Telah terdapat sejumlah penelitian teracak yang dirancang untuk menguji efektivitas profilaksis
kejag pada perempuan dengan hipertensi gestasional, dengan atau tanpa proteinuria, dan dengan
demikian, pada preeklamsia. Pada sebagian besar penelitian ini, magnesium sulfat dibandingkan
dengan antikonvulsan lain atau dengan plasebo. Pada semua penelitian, magnesium sulfat
dilporkan lebih unggul dari obat pembanding dalam mencegah eklamsia.
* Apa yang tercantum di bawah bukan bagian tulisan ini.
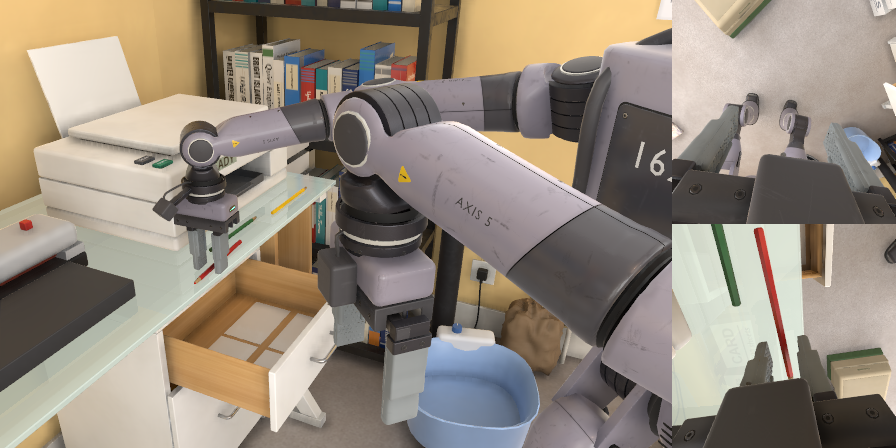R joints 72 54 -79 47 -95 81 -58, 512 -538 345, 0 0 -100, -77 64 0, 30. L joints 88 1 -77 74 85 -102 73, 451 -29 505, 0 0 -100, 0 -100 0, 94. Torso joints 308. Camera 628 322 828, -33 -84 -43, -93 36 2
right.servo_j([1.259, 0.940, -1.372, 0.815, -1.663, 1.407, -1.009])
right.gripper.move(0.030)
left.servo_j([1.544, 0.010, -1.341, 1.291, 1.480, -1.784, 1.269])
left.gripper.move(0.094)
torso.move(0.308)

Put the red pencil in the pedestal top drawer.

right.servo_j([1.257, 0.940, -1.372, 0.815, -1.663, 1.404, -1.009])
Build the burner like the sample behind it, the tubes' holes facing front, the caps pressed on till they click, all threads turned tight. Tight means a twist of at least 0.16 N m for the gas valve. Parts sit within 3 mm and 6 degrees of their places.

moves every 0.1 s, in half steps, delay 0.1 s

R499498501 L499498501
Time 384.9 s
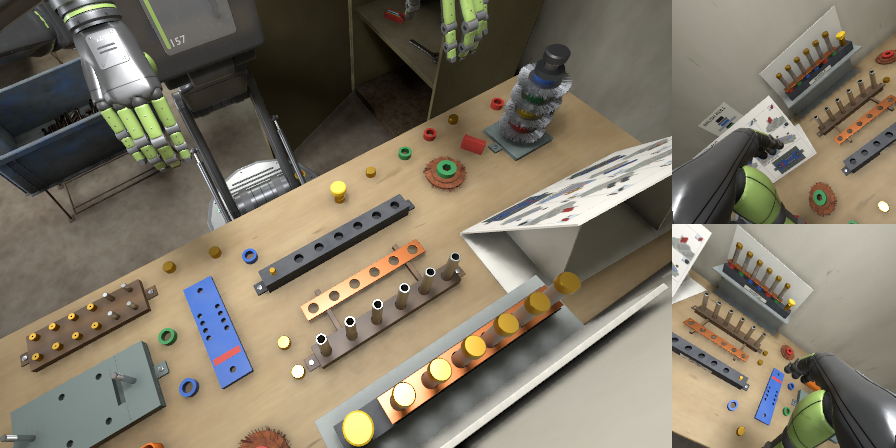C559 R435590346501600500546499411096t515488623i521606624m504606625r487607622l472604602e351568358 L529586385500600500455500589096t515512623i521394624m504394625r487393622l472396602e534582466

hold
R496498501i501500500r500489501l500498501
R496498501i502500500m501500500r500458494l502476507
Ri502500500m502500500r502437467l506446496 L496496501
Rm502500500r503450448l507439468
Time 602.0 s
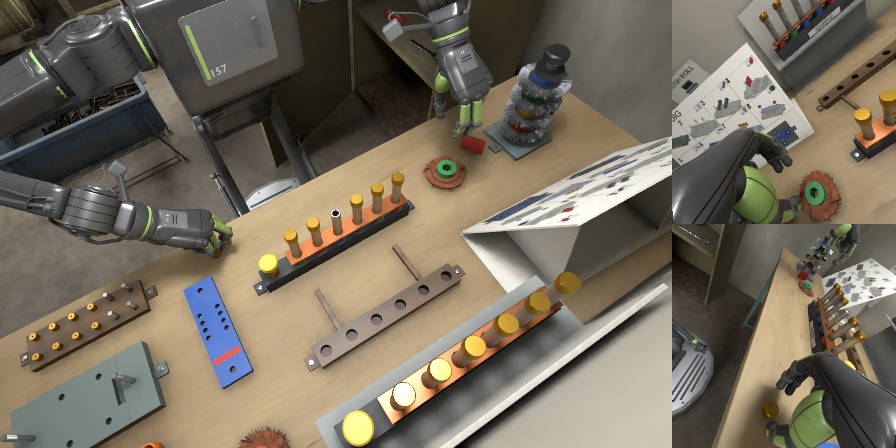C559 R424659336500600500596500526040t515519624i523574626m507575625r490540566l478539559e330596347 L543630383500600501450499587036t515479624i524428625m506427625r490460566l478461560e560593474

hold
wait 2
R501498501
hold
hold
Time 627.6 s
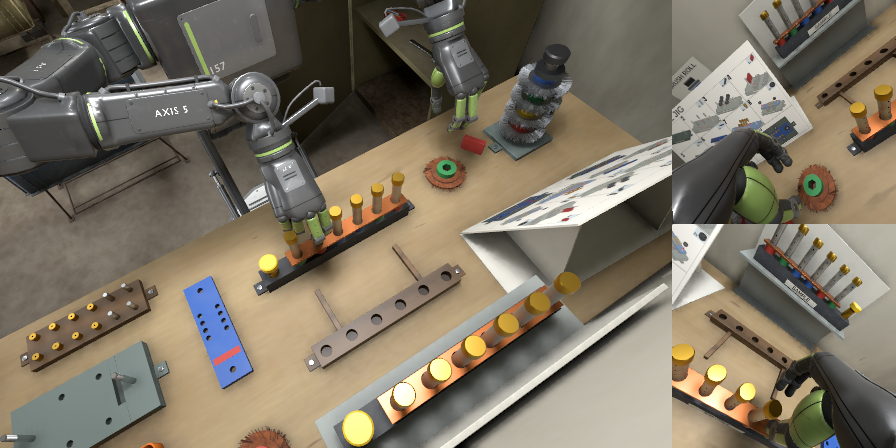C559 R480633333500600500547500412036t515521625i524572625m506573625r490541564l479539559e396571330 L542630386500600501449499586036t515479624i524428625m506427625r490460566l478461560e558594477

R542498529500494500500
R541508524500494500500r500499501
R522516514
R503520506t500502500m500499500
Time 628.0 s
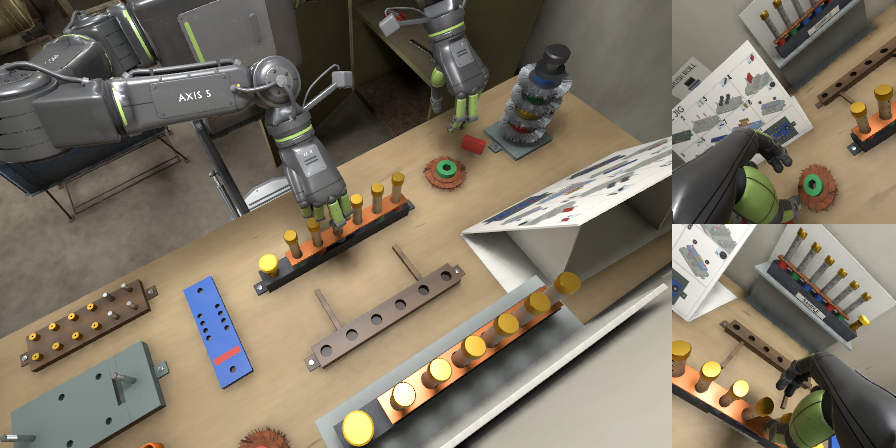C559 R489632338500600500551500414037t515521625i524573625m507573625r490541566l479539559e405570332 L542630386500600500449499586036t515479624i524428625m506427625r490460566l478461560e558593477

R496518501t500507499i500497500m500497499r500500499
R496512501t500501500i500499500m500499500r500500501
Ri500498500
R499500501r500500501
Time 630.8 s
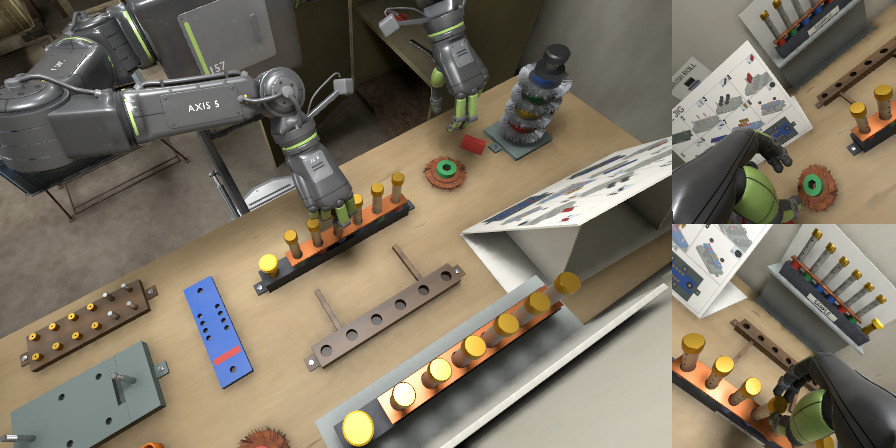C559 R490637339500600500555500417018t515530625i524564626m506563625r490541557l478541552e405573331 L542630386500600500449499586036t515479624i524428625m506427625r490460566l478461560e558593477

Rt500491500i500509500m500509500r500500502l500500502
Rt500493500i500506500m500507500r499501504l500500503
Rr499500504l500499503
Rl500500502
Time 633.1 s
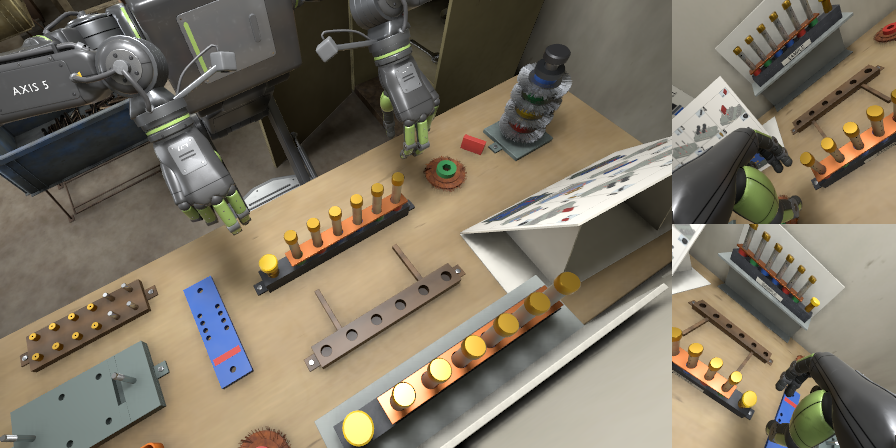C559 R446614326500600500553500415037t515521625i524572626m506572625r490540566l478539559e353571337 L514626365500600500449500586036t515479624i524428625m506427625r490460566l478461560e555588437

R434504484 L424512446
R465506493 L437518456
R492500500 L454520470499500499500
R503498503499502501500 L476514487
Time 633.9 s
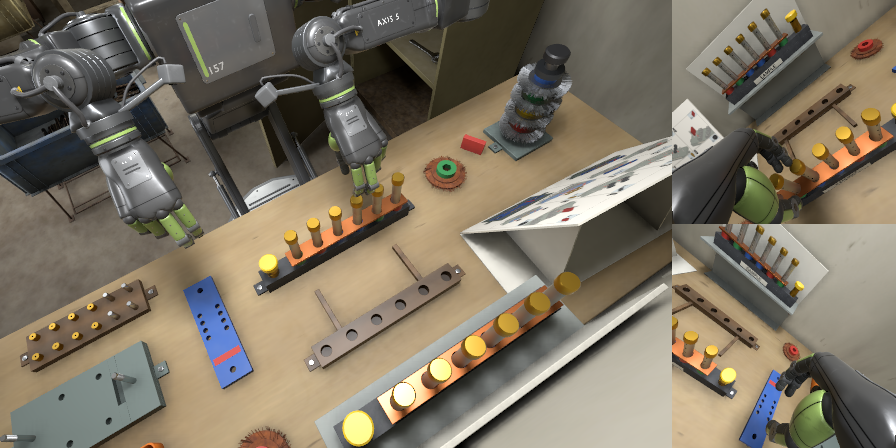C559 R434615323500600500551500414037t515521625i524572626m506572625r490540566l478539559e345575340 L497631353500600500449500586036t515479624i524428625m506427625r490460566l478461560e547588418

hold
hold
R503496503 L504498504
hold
Lucas dkk (1995)
melaporkan bahwa terapi magnesium sulfat lebih unggul dari phenytoin untuk mencegah kejang
eklamtik pada perempuan dengan hipertensi gestasional, termasuk mereka yang mengalami
preeklamsia dalam derajat keparahan apapun. Belfort dkk (2003) membandingkan magnesium
sulfat dan nimodipine-penyekat kanal kalsium dengan aktivitas vasodilator serebral spesifik untuk
pencegahan eklamsia.

Penelitian komparatif terbesar adalah MAGnesium Sulfate for Prevention of Eclampsia (MAGPIE
Trial Collaboration Group, 2002). Lebih dari 10.000 perempuan dengan preeklamsia berat dari 33
negara dialokasikan secara acak ke kelompok yang mendapatkan magnesium sulfat atau kelompok
placebo. Perempuan yang diberikan magnesium memiliki risiko eklamsia yang lebih rendah secara
bermakna (58%) dibandingkan perempuan yang diberikan plasebo. Perempuan yang diberikan
placebo dan mengalami eklamsia diterapi dengan magnesium sulfat. Smyth, dkk (2009)
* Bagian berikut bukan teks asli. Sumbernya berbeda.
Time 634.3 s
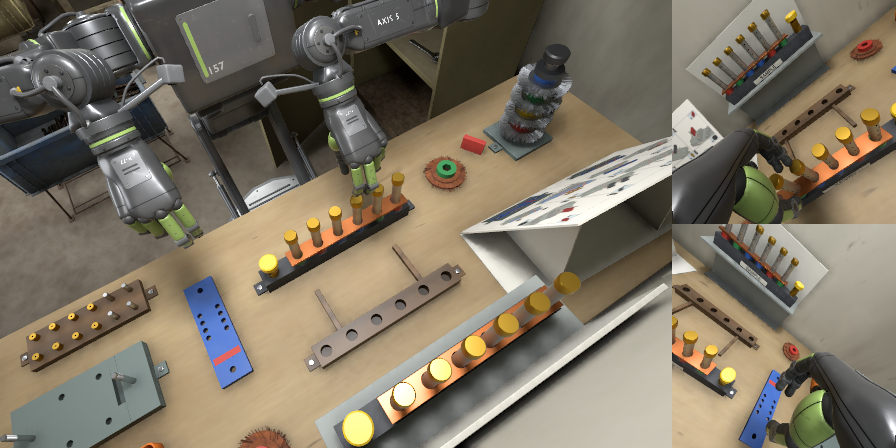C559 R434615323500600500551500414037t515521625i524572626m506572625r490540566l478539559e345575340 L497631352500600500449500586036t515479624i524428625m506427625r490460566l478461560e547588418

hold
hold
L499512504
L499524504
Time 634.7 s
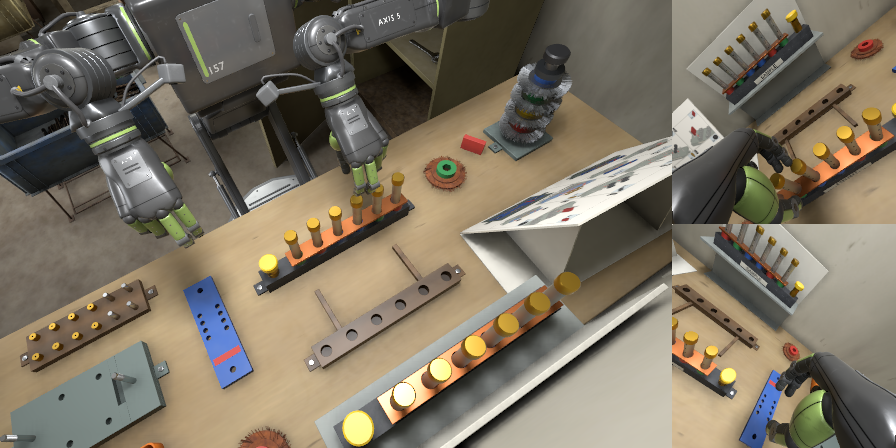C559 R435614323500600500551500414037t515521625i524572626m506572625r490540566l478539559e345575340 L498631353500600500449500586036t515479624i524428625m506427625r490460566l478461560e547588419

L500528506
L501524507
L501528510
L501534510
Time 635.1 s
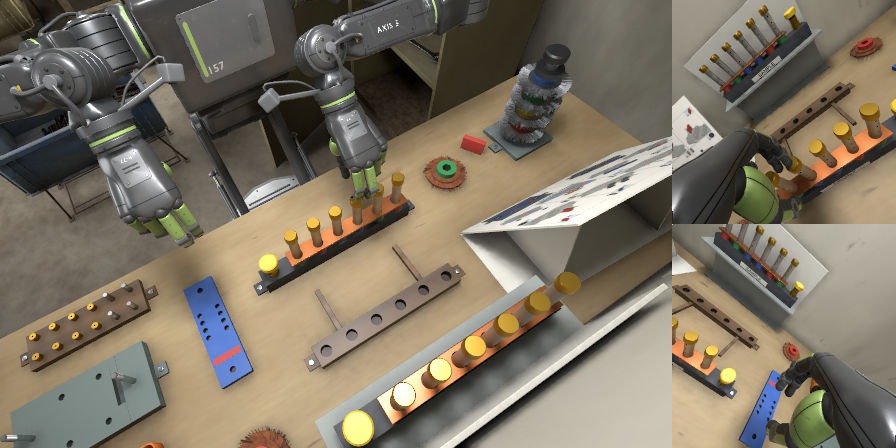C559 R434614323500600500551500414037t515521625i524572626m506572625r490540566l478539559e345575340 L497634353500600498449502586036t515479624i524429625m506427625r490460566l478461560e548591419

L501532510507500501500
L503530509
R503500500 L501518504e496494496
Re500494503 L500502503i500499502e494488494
melaporkan data lanjutan mengenai bayi-bayi yang dilahirkan oleh ibu yan diberikan magnesium
sulfat ini. Pada usia sekitar 18 bulan, perilaku anak tidak berbeda pada kelompok yang terpajan
dibandingkan dengan yang tidak terpajan magnesium sulfat.
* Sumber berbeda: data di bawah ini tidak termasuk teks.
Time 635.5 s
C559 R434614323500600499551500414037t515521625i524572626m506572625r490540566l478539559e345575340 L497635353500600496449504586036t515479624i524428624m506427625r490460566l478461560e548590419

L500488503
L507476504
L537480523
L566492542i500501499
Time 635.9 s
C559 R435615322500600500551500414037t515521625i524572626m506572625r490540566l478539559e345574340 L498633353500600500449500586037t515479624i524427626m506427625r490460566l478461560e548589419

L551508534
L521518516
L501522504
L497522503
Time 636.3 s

Yang harus diberikan Magnesium Sulfat

Magnesium akan mencegah berulangnya kejang pada perempuan dengan penyakit yang
juga memburuk. Keparahan penyakit sulit dikuantifikasi sehingga sulit menentukan tiap
perempuan yang akan memperoleh manfaat terbesar dari profilaksis. Di Amerika Serikat,
consensus saat ini adalah perempuan yang dinilai mengalami preeklamsia berat harus diberikan
profilaksis magnesium sulfat. Rekomendasi yang sama juga diberikan oleh American College of
Obstetricians and Gynecologists (2002).

Di banyak Negara lain, dan khususnya setelah disebarluaskannya hasil penelitian Magpie
Trial Collaboration Group (2002), magnesium sulfat sekarang dianjurkan untuk perempuan
dengan preeklamsia berat. Namun, di beberapa negara, masih diperdebatkan apakah terapi hanya
perlu di berikan untuk perempuan dengan kejang eklamtik.